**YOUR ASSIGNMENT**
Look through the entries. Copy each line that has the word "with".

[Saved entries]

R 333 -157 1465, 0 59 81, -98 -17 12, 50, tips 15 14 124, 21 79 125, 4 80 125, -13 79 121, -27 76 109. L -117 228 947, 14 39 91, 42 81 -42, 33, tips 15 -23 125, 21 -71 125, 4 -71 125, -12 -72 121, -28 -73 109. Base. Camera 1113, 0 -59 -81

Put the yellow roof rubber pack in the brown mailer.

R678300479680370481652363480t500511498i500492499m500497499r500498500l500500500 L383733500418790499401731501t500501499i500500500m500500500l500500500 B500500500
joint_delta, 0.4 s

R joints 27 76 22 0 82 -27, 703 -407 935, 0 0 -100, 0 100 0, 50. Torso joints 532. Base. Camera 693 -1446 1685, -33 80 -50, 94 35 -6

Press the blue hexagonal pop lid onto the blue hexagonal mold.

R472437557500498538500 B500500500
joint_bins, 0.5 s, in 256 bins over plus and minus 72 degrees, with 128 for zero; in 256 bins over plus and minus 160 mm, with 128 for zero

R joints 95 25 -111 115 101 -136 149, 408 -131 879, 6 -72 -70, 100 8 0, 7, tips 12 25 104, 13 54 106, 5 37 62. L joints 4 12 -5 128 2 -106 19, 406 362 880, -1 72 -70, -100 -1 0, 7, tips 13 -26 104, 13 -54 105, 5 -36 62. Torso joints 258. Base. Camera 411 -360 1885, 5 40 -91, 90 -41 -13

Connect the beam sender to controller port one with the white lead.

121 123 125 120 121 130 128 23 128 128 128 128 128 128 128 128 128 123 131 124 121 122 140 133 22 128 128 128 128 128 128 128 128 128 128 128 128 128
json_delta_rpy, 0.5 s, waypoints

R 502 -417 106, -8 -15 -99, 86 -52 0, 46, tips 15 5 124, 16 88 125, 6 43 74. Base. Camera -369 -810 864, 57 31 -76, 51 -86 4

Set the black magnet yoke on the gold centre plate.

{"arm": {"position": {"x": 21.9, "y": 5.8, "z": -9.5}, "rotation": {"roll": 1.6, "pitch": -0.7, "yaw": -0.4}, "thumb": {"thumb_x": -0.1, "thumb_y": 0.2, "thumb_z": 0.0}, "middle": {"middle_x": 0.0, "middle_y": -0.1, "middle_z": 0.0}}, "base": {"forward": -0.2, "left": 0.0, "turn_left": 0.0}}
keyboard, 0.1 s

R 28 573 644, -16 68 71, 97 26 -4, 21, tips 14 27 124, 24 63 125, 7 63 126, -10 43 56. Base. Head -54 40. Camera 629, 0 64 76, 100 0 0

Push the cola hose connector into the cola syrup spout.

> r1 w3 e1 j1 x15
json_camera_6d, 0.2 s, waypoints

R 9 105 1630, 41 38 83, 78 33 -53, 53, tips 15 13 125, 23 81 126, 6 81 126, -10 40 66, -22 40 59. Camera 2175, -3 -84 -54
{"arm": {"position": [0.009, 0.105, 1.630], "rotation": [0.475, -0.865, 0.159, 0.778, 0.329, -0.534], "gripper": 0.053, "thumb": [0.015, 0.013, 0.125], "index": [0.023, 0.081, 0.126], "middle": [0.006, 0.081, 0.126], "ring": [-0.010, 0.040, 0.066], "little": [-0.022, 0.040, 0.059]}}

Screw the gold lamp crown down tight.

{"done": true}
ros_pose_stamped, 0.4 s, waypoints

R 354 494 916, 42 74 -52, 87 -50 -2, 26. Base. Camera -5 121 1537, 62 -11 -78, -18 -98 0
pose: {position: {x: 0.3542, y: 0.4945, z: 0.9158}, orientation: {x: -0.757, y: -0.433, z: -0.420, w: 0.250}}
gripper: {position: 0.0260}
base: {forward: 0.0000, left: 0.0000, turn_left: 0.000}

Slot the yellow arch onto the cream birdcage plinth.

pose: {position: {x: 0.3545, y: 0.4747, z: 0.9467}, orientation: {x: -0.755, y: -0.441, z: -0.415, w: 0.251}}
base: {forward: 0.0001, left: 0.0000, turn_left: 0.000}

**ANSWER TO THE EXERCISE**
joint_bins, 0.5 s, in 256 bins over plus and minus 72 degrees, with 128 for zero; in 256 bins over plus and minus 160 mm, with 128 for zero
Connect the beam sender to controller port one with the white lead.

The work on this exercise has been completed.